Having a mental problem can seriously affect your appetite. In my case when I was in the field, I lost nearly 20 pounds in two years. In just six meters, I weighed just over ¬£ 120. My treatment showed me that it was my mental illness that affected my appetite. In my case it made me eat less. I couldn’t taste the food I used to. At first I thought my kitchen was down. But it’s actually my mental state that killed my appetite. Eating more than usual can also be the result of chronic stress or depression. Mental disorders affect people differently. But it is generally accepted that significant changes in appetite are a harbinger. Especially if it is accompanied by digestive problems such as constipation or digestion. Or feelings like dissatisfaction, guilt or sadness.

An increased need to smoke tobacco

People with anxiety or depression may feel a strong desire to smoke. This is especially true for people who have already smoked or used before.
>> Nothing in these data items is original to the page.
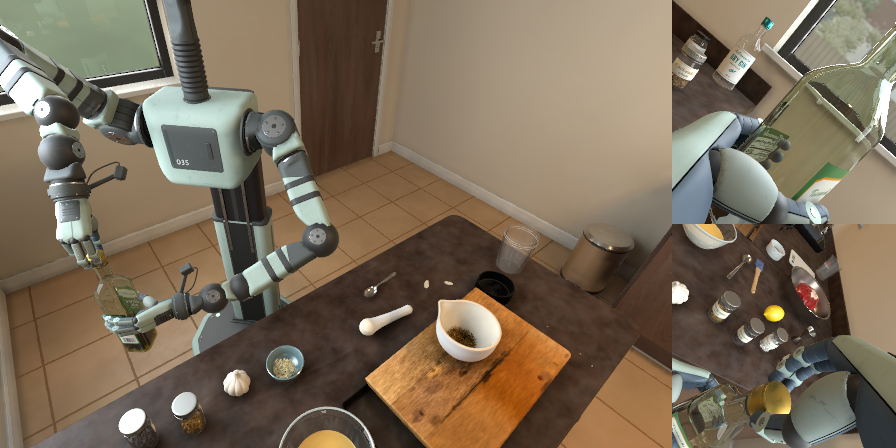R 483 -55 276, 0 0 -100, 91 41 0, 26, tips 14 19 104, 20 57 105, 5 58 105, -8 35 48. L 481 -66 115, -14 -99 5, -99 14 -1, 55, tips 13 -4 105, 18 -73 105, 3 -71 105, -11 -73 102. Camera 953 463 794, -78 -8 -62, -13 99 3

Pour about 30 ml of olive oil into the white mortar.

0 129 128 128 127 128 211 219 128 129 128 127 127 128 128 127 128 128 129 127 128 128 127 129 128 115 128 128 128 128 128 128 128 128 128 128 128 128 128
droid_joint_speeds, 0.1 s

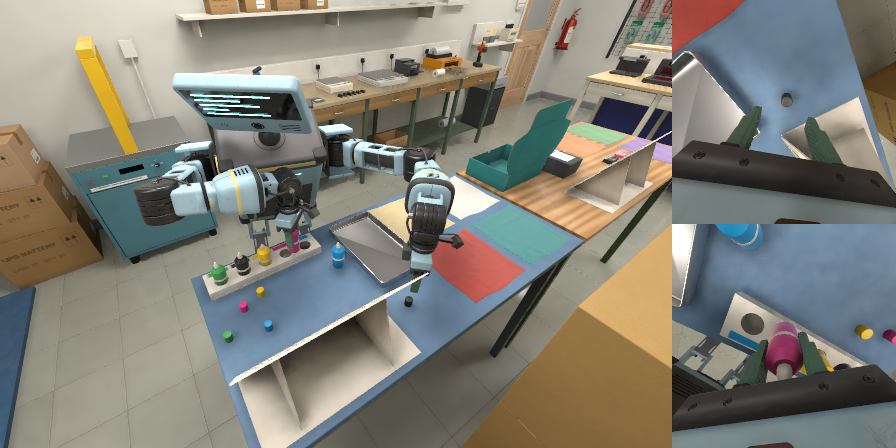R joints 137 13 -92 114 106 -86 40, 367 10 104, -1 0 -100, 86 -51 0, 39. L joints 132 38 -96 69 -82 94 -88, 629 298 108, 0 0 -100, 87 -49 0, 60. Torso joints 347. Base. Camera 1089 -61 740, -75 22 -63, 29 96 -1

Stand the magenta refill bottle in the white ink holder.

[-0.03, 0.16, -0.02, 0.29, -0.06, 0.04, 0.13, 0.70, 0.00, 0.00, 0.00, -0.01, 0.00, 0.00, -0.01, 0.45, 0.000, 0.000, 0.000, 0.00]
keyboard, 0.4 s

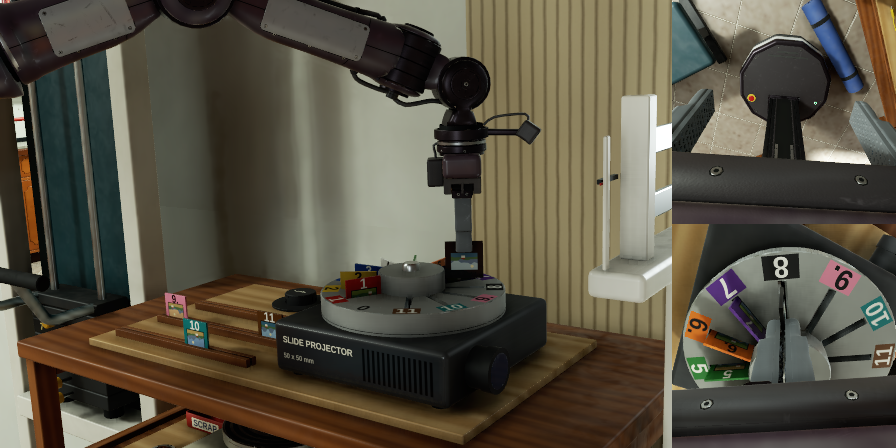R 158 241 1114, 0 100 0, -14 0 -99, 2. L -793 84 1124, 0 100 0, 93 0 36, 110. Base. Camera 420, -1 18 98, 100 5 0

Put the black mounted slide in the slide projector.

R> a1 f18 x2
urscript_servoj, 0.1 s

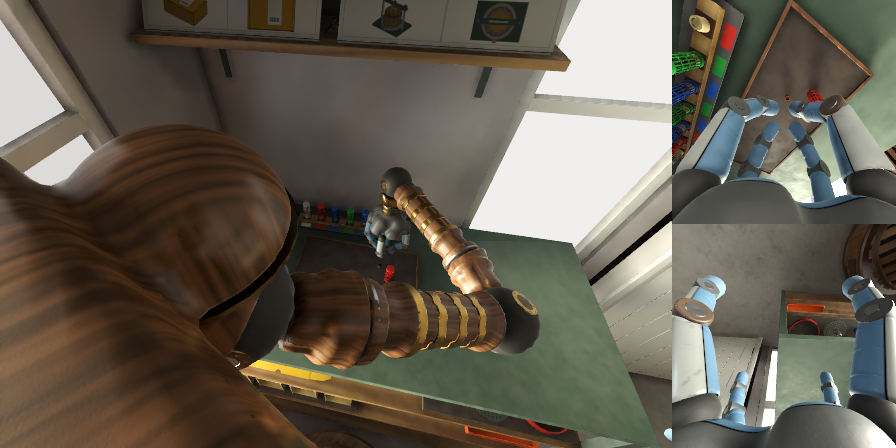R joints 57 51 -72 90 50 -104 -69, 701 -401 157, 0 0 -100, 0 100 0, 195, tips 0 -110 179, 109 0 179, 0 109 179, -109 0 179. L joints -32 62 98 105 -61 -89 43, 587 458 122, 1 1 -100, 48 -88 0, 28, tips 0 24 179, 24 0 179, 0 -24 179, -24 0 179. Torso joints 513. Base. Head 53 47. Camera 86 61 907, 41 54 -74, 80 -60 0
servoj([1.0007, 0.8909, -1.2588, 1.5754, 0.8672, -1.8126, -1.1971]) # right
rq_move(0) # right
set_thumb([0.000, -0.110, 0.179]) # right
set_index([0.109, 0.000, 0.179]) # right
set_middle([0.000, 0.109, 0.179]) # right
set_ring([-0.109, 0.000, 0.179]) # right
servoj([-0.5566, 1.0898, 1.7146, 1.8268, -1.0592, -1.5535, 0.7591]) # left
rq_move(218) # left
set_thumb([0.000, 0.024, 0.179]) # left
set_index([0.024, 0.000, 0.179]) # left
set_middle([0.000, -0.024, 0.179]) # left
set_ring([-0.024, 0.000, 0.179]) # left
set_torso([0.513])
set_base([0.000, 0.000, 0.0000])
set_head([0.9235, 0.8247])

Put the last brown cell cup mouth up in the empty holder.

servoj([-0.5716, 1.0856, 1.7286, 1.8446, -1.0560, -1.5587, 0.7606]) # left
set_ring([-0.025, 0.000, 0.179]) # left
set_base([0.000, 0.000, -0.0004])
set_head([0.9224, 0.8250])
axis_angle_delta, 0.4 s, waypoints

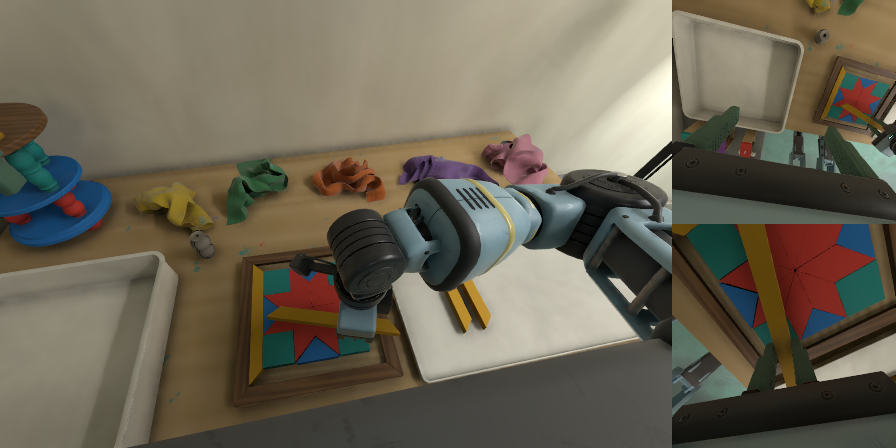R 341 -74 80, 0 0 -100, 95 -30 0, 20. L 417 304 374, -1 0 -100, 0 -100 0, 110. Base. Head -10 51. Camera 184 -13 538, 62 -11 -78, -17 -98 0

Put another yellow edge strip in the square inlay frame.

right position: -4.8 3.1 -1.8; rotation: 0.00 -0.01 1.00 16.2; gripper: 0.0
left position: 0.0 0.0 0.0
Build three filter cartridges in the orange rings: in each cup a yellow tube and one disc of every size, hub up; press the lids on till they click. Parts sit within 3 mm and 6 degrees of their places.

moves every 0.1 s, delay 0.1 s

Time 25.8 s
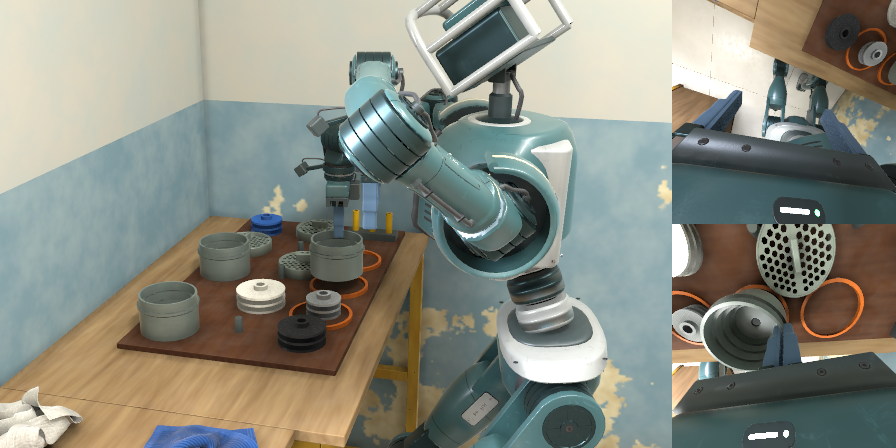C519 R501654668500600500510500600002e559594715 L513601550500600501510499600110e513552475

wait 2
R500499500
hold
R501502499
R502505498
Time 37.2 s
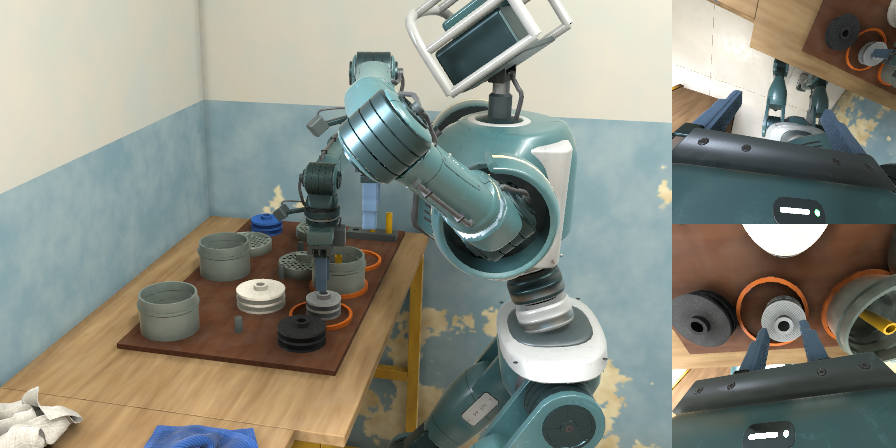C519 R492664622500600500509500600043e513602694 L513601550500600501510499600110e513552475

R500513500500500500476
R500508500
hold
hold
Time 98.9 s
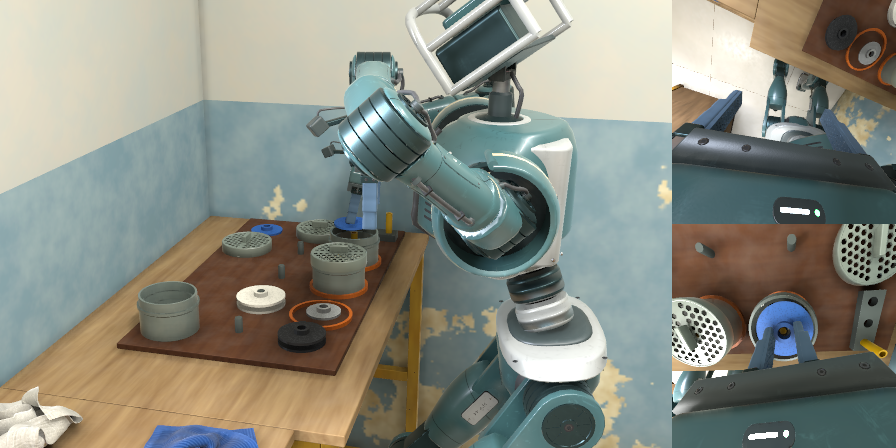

Many people with mental disorders believe that smoking alleviates their symptoms. But the fact that I learned the hard way was that this effect was only temporary. Let’s put things in perspective. People with depression have a double chance of smoking. Patients with schizophrenia are three times more likely to smoke. Nicotine in cigarettes interferes with the chemical balance of the brain. It temporarily increases dopamine, which is usually low in a person with depression. This explains why such people smoke a lot. But there is another side to consider. Nicotine also interferes with the brain’s ability to produce dopamine. This means that a patient begins to rely on the cigarette to feel a positive feeling. The harmful effects of smoking on the human body are well documented. From the increased risk of cancer to heart disease and infertility, smoking is harmful. An undiagnosed mental state may include a vicious circle of smoking. Prolonged use will eventually damage your organs.
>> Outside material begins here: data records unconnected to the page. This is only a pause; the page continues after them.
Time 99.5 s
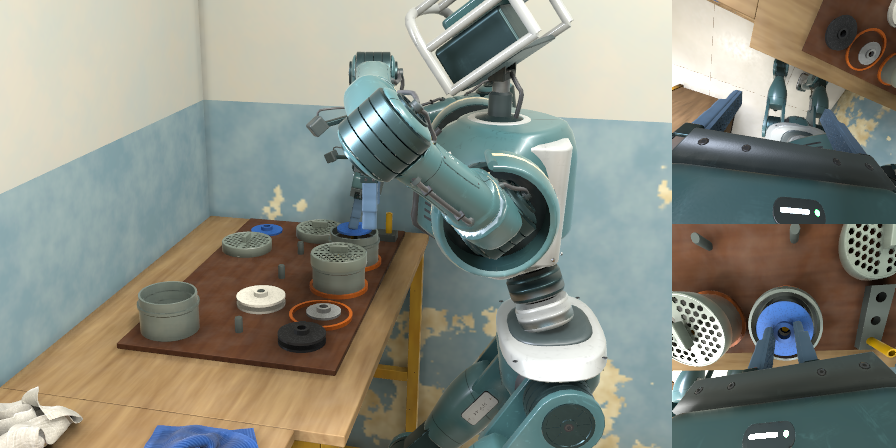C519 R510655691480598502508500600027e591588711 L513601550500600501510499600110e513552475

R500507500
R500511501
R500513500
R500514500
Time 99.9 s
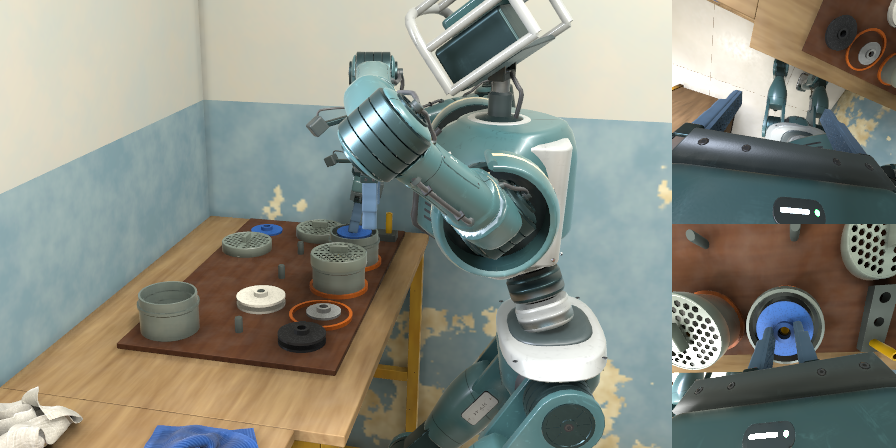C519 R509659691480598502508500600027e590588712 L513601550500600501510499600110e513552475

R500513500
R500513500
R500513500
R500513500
Skin conditions like Psoriasis

Skin conditions, especially psoriasis, are often due to chronic stress. Symptoms of psoriasis include flesh skin and itching. But it also has much more harmful effects. Psoriasis affects approx. 7.5 million Americans. This is according to the National Psoriasis Foundation (2). This can have a serious impact on physical and mental well-being. Like smoking, psoriasis can lock you in a vicious and dangerous circle. Especially if you suffer from mental disorders. The condition of the skin causes physical and mental illness in the patient. This distress causes a pressure on psoriasis. The burner brings more distress and the bike continues.

Increased risk of substance abuse

People with mental disorders are at greater risk of developing substance abuse problems. And if you have severe anxiety, it can even become drug abuse disorders. Alcoholism or drug abuse are some of these disorders. People can consume alcohol, prescription drugs or even illicit drugs. An untreated mental disorder is poor enough. Having an untreated drug abuse disorder can be worse. If you do not treat both diseases, you must seriously threaten the quality of life of a person. This is something I have been too short of. My days struggled to find out which channel was in my Spectrum packages while I drink a lot every day. Finally, I developed an ulk that finally made me recognize my addiction. I am a person who suffers long ago without understanding what was wrong with me. So, it is not surprising that I have weakness for people who are the same. This blog is designed to help people understand the risks they face in undiagnosed mental illness. It is never too late to get help. Start your journey today, buy lederhosen and healing with professional therapy.